Regarding ? and app, I added and dropped them from Algebraic Racket's pattern syntax once or twice. Injecting run-time logic into otherwise static patterns makes them harder to read and reason about. I found moving these concerns into #:if and #:with directives outside the pattern gave simpler match expressions overall---destructure first, then analyze.

AlexKnauth commented 5 years ago

@dedbox

Re: 1

What do you mean by "look like actual data" vs "look like expressions that would produce the data"? I believe that the patterns should look like expressions.

Most programmers' experience with structured data comes from two things: (1) writing it down as expressions that would produce the data, and (2) seeing printouts of data from println or error.

Currently in Racket, (1) and (2) match up, because (println v) very often produces text such that (eval (read)) of that text would produce v again. And I believe this is natural because even beginners who don't understand the relationships of quote and eval, can easily put a printout of a value into a REPL and play with it.

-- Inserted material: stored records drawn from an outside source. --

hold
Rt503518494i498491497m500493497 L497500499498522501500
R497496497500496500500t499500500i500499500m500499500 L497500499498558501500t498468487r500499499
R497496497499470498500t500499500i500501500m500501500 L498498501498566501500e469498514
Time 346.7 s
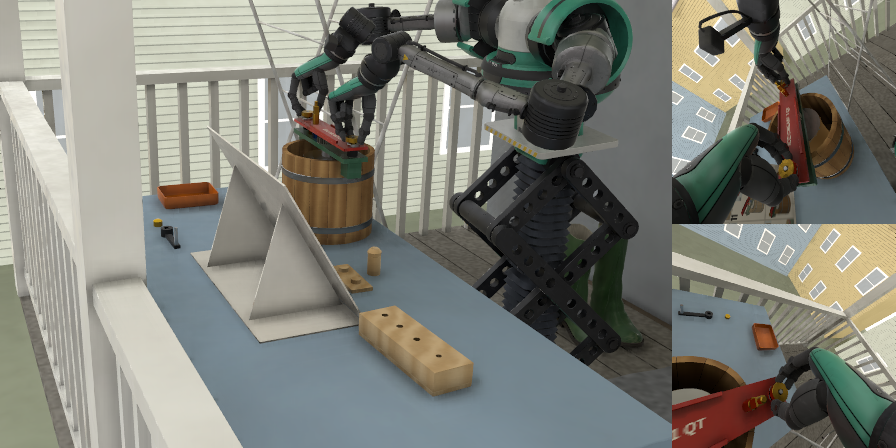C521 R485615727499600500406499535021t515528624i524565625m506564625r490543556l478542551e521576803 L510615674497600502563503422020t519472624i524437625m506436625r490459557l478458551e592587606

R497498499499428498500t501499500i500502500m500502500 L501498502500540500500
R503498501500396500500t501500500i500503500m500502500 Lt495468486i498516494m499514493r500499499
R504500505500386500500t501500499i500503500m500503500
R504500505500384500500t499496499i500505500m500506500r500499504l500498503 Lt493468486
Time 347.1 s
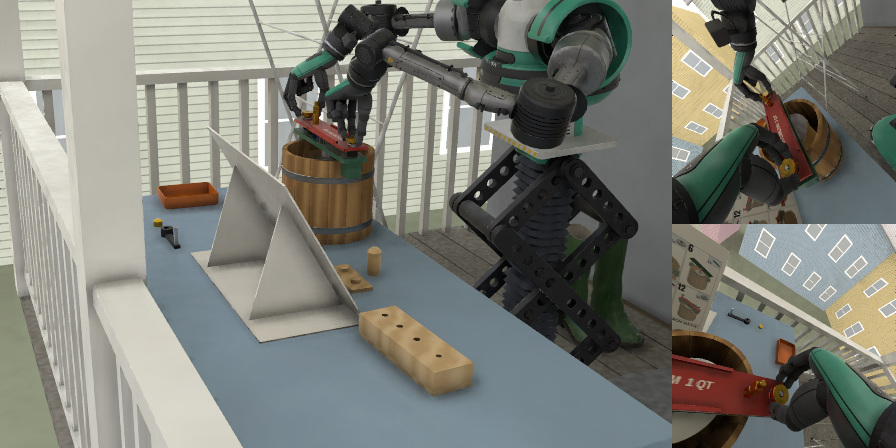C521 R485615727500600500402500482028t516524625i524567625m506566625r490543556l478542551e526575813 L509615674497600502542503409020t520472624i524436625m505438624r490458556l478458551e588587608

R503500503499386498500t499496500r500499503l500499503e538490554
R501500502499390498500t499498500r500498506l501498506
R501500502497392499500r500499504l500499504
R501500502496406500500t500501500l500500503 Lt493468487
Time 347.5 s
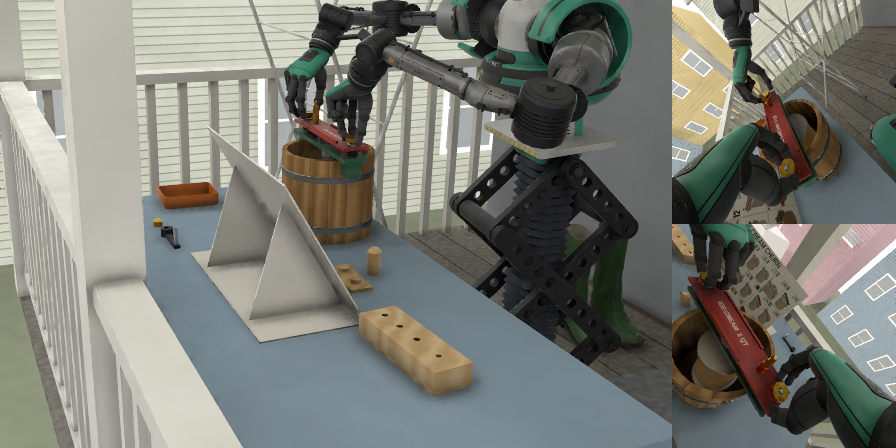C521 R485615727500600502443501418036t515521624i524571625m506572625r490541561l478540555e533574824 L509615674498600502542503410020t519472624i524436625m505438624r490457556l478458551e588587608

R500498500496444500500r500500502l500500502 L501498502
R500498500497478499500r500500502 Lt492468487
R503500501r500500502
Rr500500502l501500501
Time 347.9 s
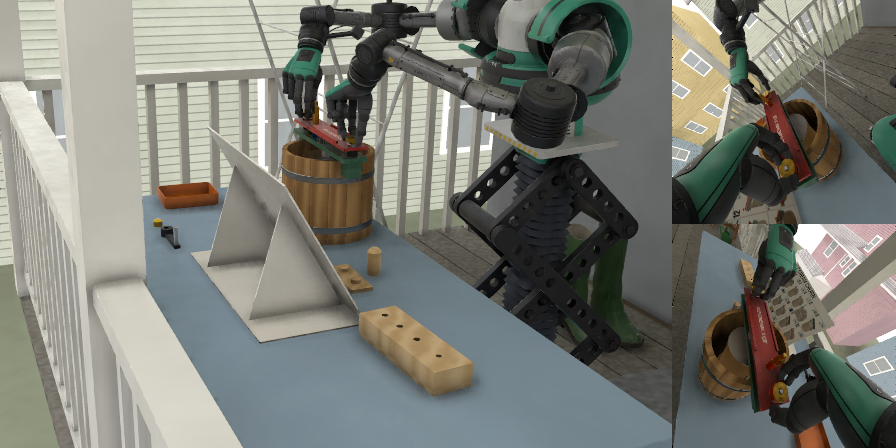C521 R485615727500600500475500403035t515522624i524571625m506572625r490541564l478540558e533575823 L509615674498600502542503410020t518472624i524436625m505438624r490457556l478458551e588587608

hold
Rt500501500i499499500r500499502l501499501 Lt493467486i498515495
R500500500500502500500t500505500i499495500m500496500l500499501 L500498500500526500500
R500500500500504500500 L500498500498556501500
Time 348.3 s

Within the acronym of REPL as Read-Eval-Print-Loop, "RE" combined is mostly a left-inverse of "P", and that helps beginners immensely.

I believe it should be the same with patterns. Even a beginner who doesn't understand quote and eval should be able to take either (1) an expression using the fundamental constructors or (2) a println output of a value, and put it as a pattern inside of a match.

Re: 3

Of course.

Re: 4

If we keep the pattern syntax "constructor-style" / "expression-style" as I talk about in (Re: 1), this will be non-ambiguous, as long as the constructors are always identifiers with compile-time information such as match-transformers.

Re: 5

The basic operations for constructing and destructing syntax objects are not restricted in that way, and syntax-parse can be used as a perfectly good pattern-matching library at runtime. As far as I know, there is no danger of syntax-parse producing an operation that isn't valid at runtime.

Re: 6

This point is not about app and ?, it is about any patterns that might contain expressions. So I can re-make my point using ==. The pattern (== expr) evaluates expr to a value and matches only values that are equal to that value.

(match (list 7 8 9)
  [(list x (== (+ x 1)) (== (+ x 2))) x]) ;=> 7

The x pattern variable defined in the first-element pattern would be available in the expressions within the later patterns. And this shouldn't only be for ==. It should be available for all patterns that use expressions within them, to give the programmer more power to express what constraints they might want the values to have. Even if those constraints subtly depend on the values previously seen in the data.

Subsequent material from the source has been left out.